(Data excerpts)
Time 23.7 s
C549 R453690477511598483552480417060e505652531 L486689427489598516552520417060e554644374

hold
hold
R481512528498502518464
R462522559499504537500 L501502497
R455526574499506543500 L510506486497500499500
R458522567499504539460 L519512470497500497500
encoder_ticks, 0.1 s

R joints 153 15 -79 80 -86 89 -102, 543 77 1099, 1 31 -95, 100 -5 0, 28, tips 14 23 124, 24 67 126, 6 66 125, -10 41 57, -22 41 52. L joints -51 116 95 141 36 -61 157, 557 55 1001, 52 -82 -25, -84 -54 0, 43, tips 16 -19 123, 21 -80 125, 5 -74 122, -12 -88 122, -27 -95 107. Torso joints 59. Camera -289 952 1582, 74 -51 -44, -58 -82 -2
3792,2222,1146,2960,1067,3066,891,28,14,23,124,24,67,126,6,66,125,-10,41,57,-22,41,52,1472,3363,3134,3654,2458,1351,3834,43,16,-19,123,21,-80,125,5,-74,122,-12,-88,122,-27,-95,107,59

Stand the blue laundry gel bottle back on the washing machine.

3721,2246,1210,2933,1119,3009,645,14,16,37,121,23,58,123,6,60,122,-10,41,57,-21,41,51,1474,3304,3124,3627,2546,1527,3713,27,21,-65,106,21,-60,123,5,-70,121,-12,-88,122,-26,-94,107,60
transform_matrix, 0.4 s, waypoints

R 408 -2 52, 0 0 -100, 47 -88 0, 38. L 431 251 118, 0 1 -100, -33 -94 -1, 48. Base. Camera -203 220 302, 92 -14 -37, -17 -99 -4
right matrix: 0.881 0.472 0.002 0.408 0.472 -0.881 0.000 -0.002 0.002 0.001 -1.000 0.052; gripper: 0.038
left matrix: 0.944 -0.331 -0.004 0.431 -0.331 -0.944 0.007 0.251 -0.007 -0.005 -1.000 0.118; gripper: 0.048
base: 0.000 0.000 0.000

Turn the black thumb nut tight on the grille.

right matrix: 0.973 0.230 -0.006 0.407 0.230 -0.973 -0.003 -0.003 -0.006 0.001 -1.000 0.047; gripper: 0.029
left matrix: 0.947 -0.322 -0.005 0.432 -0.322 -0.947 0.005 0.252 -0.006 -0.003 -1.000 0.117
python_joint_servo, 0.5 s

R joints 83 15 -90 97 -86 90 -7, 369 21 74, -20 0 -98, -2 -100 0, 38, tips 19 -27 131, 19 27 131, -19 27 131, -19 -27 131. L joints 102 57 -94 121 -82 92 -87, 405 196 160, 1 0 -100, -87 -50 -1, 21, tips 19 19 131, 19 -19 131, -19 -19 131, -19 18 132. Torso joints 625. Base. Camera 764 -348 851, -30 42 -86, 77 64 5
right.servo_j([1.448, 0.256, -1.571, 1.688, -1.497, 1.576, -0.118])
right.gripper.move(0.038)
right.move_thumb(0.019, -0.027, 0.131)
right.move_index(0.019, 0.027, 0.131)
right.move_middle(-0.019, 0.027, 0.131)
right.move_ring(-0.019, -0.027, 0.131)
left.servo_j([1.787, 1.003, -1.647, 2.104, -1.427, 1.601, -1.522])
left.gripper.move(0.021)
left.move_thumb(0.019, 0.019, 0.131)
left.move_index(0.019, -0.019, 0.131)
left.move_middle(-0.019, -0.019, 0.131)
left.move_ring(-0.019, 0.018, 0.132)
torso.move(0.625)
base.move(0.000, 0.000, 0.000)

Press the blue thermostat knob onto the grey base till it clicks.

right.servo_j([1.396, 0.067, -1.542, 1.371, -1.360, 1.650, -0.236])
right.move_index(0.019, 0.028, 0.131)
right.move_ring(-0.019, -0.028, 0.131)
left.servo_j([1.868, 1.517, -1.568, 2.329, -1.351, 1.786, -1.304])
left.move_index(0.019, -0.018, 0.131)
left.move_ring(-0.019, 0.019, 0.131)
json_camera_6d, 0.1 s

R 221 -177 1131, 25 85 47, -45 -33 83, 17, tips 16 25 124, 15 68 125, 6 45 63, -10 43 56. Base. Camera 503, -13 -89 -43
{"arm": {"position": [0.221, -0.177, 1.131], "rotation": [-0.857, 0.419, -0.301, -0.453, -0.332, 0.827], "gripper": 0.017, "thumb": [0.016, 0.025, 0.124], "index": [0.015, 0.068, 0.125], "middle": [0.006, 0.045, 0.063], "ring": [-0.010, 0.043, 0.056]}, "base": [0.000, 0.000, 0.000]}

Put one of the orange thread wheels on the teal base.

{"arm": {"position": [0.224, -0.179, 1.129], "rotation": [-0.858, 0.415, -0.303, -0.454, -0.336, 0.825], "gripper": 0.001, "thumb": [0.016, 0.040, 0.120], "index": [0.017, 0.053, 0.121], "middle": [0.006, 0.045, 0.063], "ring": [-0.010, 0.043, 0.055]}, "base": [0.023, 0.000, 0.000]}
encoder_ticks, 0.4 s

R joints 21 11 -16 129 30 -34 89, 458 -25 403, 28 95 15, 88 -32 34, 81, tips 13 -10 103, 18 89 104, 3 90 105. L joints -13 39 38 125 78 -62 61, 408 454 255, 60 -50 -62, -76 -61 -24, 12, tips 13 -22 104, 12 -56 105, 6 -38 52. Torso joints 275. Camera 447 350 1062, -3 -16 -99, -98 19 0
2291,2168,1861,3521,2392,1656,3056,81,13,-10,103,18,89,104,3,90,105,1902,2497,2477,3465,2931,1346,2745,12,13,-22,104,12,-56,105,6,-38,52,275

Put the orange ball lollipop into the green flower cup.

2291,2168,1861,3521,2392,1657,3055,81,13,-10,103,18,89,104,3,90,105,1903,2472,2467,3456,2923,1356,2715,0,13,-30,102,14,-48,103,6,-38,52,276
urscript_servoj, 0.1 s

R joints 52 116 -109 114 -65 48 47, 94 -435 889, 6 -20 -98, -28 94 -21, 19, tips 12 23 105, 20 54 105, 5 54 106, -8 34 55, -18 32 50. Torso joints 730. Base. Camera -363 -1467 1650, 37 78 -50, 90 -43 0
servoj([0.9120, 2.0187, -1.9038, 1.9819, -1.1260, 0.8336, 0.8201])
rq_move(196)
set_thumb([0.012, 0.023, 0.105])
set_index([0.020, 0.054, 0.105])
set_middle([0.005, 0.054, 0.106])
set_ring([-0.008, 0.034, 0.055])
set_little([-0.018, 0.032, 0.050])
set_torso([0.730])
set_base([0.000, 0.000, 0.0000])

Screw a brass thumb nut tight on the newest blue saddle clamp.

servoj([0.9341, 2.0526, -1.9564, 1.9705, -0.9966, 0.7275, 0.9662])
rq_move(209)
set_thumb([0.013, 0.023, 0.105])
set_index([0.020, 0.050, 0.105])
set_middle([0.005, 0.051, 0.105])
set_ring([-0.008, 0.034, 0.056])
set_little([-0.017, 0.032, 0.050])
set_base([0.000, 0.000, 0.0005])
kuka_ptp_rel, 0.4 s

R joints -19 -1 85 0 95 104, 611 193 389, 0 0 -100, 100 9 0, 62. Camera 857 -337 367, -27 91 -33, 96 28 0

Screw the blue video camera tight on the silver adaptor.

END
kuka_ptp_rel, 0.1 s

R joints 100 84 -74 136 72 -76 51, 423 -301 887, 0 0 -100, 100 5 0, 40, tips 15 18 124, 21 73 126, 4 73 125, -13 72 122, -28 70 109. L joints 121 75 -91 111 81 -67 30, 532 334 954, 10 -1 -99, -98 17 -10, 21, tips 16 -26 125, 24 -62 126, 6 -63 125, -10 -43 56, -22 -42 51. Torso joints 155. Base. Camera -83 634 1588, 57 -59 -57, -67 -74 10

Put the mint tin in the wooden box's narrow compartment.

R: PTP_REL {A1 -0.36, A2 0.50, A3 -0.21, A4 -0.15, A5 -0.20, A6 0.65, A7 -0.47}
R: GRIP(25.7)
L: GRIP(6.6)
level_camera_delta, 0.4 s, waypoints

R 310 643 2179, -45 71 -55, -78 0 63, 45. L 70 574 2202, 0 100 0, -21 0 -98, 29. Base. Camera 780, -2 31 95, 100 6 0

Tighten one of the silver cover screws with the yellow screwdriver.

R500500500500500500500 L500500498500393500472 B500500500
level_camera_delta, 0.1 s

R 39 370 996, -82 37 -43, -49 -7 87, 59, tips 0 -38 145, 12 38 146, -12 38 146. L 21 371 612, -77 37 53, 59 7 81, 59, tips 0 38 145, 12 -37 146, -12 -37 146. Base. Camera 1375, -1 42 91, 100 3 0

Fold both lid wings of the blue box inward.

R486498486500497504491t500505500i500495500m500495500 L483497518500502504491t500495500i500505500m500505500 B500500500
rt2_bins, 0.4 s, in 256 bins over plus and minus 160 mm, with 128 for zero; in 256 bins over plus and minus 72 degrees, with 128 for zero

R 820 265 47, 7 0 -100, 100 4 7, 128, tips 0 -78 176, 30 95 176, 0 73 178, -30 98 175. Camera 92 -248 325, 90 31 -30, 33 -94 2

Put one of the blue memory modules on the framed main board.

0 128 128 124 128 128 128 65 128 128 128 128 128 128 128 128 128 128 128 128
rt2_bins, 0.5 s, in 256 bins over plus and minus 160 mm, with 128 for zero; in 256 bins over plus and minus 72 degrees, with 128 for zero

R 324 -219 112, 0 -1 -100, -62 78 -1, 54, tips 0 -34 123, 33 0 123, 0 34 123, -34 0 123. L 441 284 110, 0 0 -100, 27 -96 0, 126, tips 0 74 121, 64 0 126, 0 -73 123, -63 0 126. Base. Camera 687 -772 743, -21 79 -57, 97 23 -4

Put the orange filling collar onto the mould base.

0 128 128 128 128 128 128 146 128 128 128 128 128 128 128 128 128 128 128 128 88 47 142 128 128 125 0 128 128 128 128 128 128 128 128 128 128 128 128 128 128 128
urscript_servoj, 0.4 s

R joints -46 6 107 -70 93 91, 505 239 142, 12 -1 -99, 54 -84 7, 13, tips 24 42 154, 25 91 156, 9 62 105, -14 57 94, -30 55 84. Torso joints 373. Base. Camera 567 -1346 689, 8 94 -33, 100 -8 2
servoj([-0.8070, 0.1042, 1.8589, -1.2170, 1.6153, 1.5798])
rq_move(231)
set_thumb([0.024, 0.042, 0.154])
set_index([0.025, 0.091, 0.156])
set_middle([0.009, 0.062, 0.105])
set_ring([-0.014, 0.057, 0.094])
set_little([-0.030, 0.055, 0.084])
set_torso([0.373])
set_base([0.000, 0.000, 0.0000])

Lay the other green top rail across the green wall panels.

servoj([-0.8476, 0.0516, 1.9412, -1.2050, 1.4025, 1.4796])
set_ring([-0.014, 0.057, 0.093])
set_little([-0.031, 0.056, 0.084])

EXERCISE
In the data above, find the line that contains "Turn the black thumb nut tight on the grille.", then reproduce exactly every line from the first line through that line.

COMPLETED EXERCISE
Time 23.7 s
C549 R453690477511598483552480417060e505652531 L486689427489598516552520417060e554644374

hold
hold
R481512528498502518464
R462522559499504537500 L501502497
R455526574499506543500 L510506486497500499500
R458522567499504539460 L519512470497500497500
encoder_ticks, 0.1 s

R joints 153 15 -79 80 -86 89 -102, 543 77 1099, 1 31 -95, 100 -5 0, 28, tips 14 23 124, 24 67 126, 6 66 125, -10 41 57, -22 41 52. L joints -51 116 95 141 36 -61 157, 557 55 1001, 52 -82 -25, -84 -54 0, 43, tips 16 -19 123, 21 -80 125, 5 -74 122, -12 -88 122, -27 -95 107. Torso joints 59. Camera -289 952 1582, 74 -51 -44, -58 -82 -2
3792,2222,1146,2960,1067,3066,891,28,14,23,124,24,67,126,6,66,125,-10,41,57,-22,41,52,1472,3363,3134,3654,2458,1351,3834,43,16,-19,123,21,-80,125,5,-74,122,-12,-88,122,-27,-95,107,59

Stand the blue laundry gel bottle back on the washing machine.

3721,2246,1210,2933,1119,3009,645,14,16,37,121,23,58,123,6,60,122,-10,41,57,-21,41,51,1474,3304,3124,3627,2546,1527,3713,27,21,-65,106,21,-60,123,5,-70,121,-12,-88,122,-26,-94,107,60
transform_matrix, 0.4 s, waypoints

R 408 -2 52, 0 0 -100, 47 -88 0, 38. L 431 251 118, 0 1 -100, -33 -94 -1, 48. Base. Camera -203 220 302, 92 -14 -37, -17 -99 -4
right matrix: 0.881 0.472 0.002 0.408 0.472 -0.881 0.000 -0.002 0.002 0.001 -1.000 0.052; gripper: 0.038
left matrix: 0.944 -0.331 -0.004 0.431 -0.331 -0.944 0.007 0.251 -0.007 -0.005 -1.000 0.118; gripper: 0.048
base: 0.000 0.000 0.000

Turn the black thumb nut tight on the grille.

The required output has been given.